First Vice President of Sudan
- In office 1977–1979
- President: Jaafar Nimeiry
- Preceded by: Mohamed al-Baghir Ahmed
- Succeeded by: Abdul Majid Hamid Khalil

Personal details
- Born: November 1937 Omdurman, Anglo-Egyptian Sudan
- Died: 20 April 2022 (aged 84)

= Abu el-Qassim Mohamad Ibrahim =

Sudanese soldier and politician (1937–2022)

Abu el-Qassim Mohamad Ibrahim (1937–2022) was a Sudanese soldier and politician.

Ibrahim was born in November 1937 in Omdurman. He was educated at the Military College of Sudan until 1961. He had a military career, and was an instructor at the Infantry Training School in Gebeit from 1968 to 1969.

Ibrahim became a members of the National Revolutionary Command Council in 1969. He was then appointed to a number of cabinet positions.

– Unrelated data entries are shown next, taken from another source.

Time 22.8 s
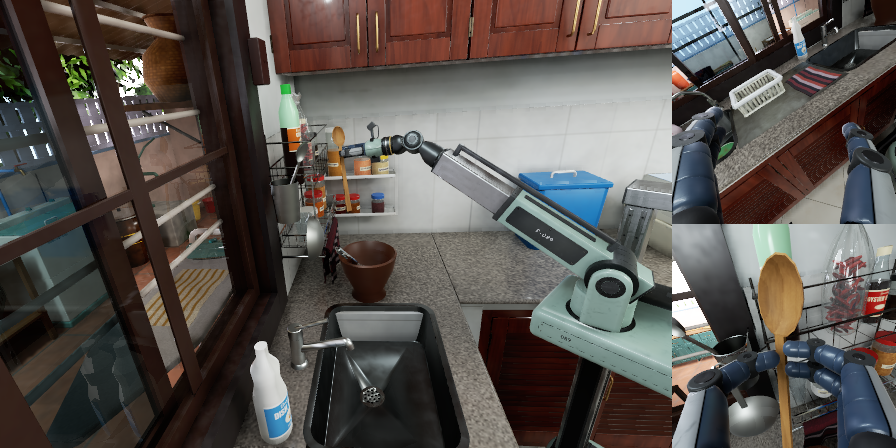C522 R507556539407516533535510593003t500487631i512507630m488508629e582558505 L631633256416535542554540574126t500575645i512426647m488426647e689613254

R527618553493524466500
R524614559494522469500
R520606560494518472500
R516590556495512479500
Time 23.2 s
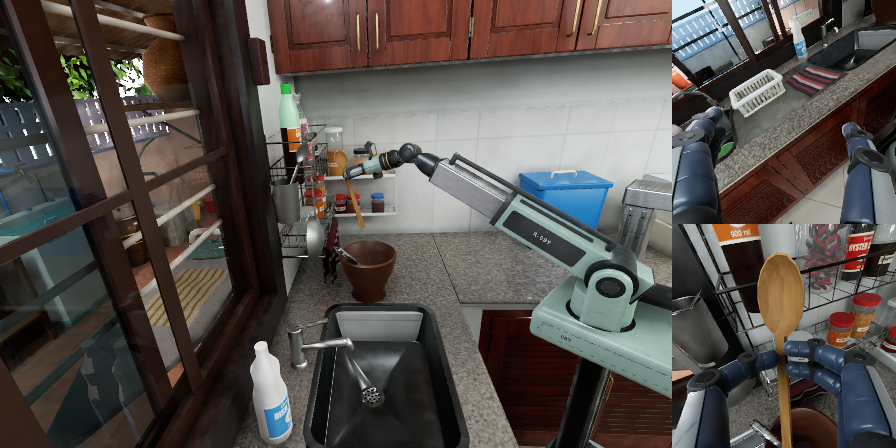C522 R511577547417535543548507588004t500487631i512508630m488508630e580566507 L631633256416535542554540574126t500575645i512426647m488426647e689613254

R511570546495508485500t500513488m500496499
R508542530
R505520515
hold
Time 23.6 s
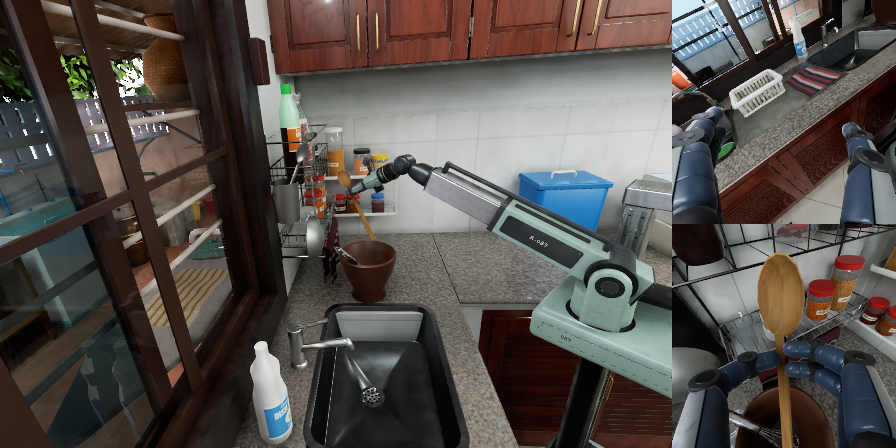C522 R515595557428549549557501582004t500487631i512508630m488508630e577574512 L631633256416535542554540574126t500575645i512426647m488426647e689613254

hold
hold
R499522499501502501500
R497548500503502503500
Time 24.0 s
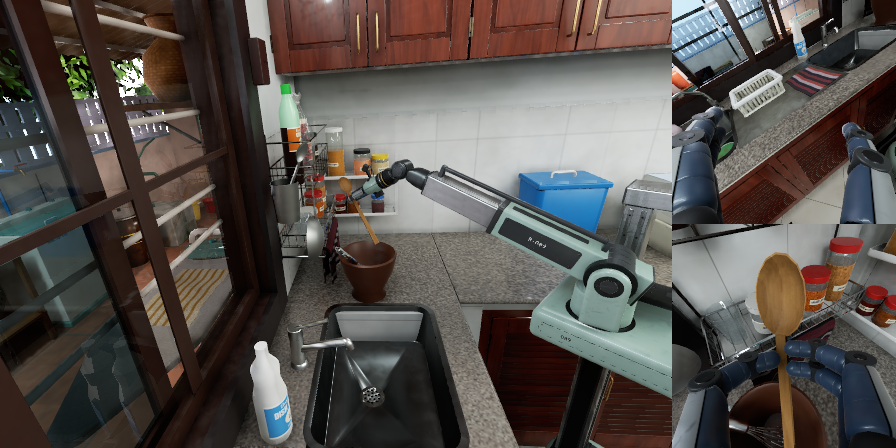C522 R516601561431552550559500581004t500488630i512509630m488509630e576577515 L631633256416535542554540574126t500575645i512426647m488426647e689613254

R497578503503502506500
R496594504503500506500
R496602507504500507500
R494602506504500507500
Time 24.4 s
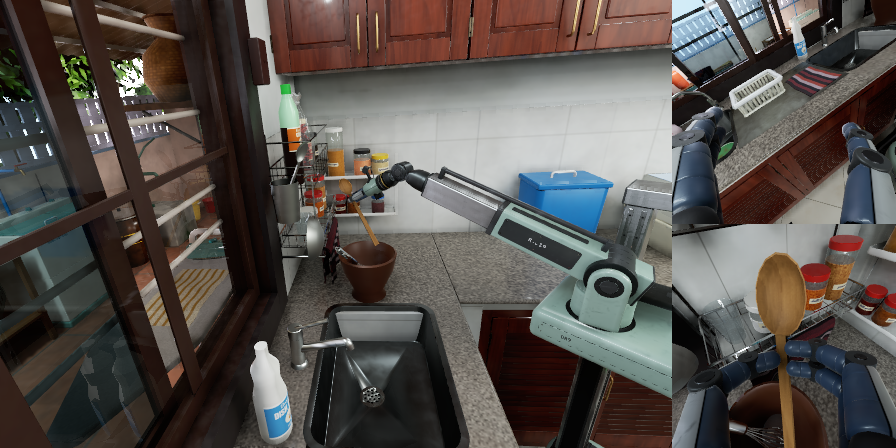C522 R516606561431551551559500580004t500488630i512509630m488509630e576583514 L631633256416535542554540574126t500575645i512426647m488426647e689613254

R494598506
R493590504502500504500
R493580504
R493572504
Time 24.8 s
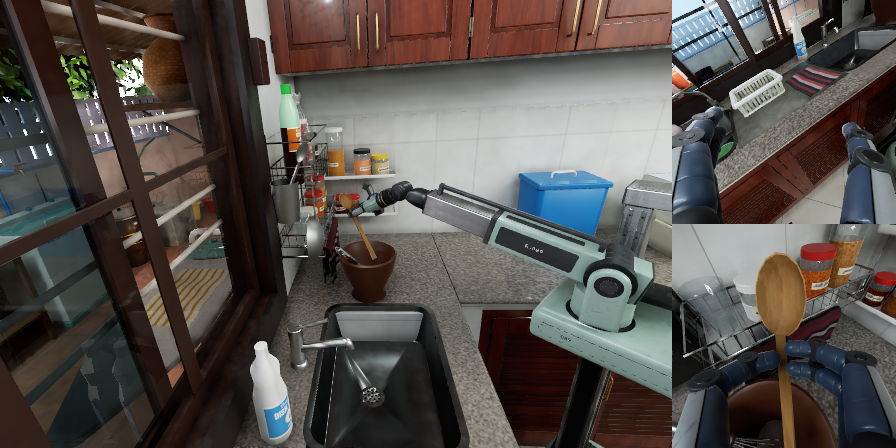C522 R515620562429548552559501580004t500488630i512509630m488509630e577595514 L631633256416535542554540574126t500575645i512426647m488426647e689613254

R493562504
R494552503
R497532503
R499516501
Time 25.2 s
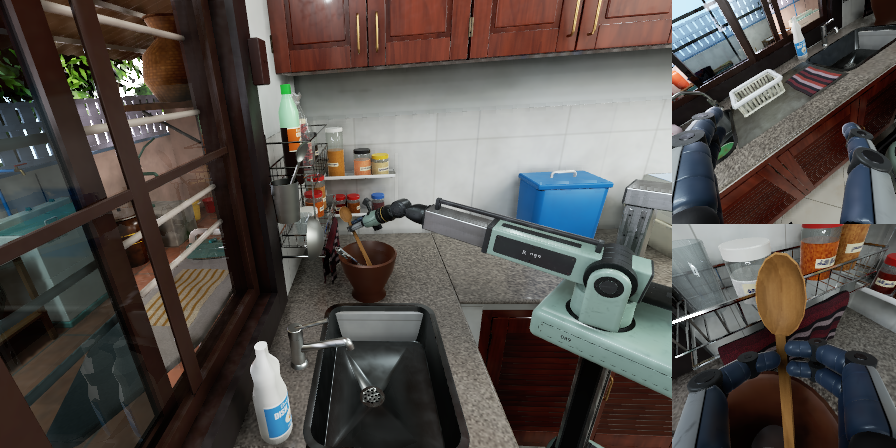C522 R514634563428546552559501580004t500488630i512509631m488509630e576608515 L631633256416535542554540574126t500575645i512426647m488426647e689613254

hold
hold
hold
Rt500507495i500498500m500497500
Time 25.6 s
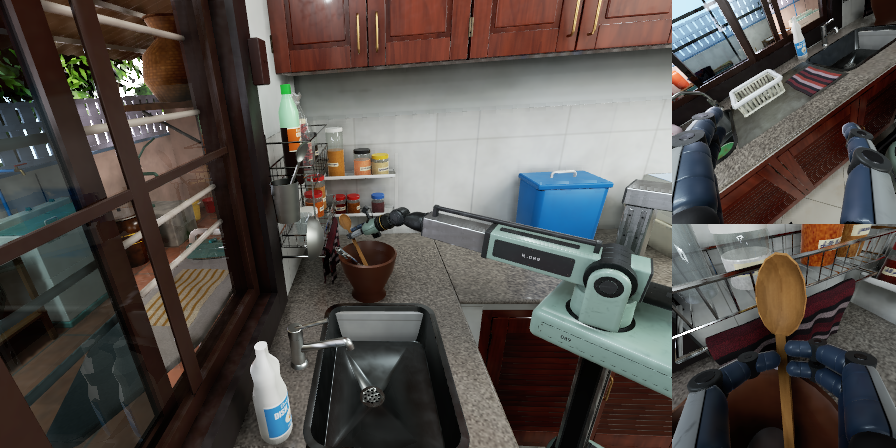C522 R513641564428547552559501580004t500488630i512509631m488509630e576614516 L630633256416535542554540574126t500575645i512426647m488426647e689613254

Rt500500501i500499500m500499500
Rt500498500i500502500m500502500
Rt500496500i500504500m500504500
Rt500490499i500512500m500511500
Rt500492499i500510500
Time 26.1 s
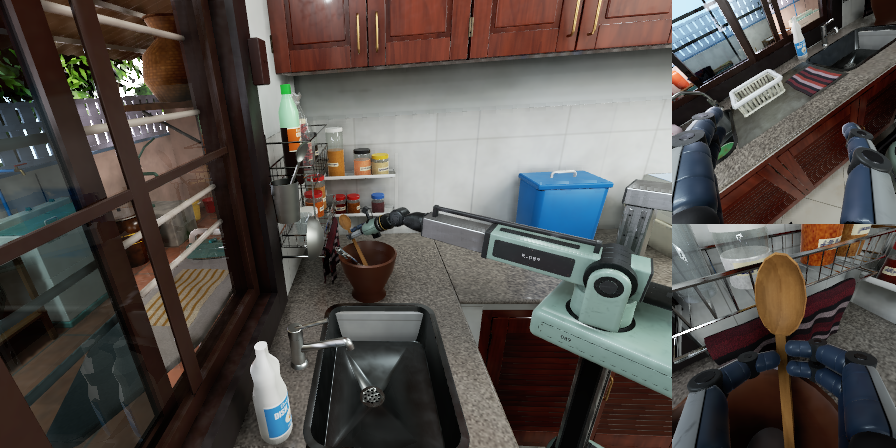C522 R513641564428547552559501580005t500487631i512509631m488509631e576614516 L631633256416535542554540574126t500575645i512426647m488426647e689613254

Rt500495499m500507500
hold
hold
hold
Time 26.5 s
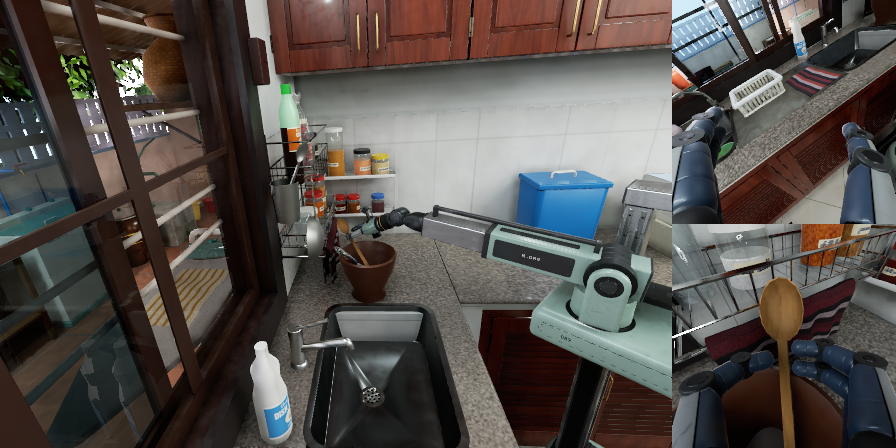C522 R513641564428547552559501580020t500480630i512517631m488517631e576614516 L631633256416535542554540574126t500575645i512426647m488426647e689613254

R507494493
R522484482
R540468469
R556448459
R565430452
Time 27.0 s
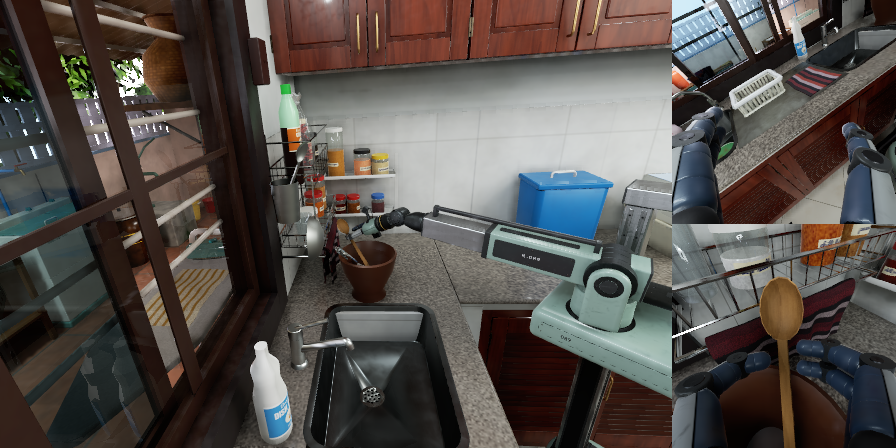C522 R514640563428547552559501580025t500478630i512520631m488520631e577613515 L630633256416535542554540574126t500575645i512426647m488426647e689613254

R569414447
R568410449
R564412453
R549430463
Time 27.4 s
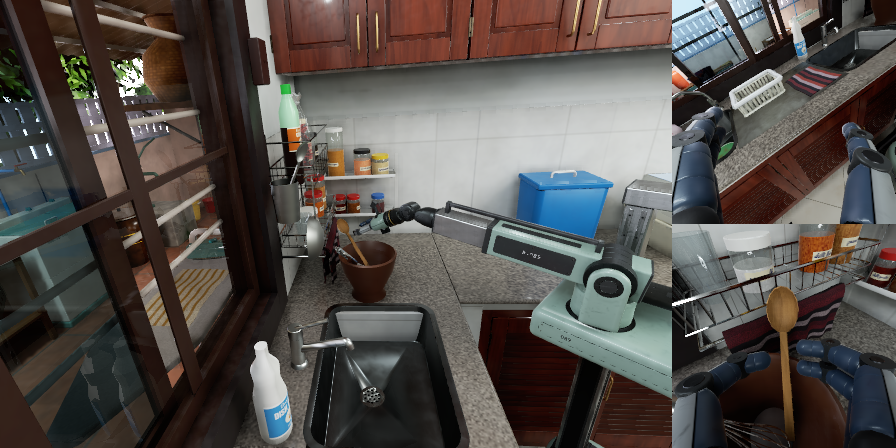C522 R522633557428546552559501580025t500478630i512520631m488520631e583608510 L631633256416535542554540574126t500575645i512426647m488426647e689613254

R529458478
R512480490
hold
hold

He was appointed as Minister of Local Government in October 1969 and served until July 1970. He was assistant Prime Minister for the Armed Forces from July to November 1970. He was Minister of the Interior from November 1970 to October 1971. He was Minister of Health from October 1971 to October 1973, and then Minister of Health and Social Welfare until 1974. He was Minister of Agriculture, Food and Natural Resources from 1974 to 1976. He was also part of Sudanese Socialist Union political bureau. Ibrahim was military commander in Khartoum Province from 1976 to 1979. He was appointed First Vice President of Sudan from 1977 to 1979. Later he was appointed Minister of National Assembly Affairs.

Ibrahim was again Minister of Health from January 2000 to June 2001. He died on 20 April 2022.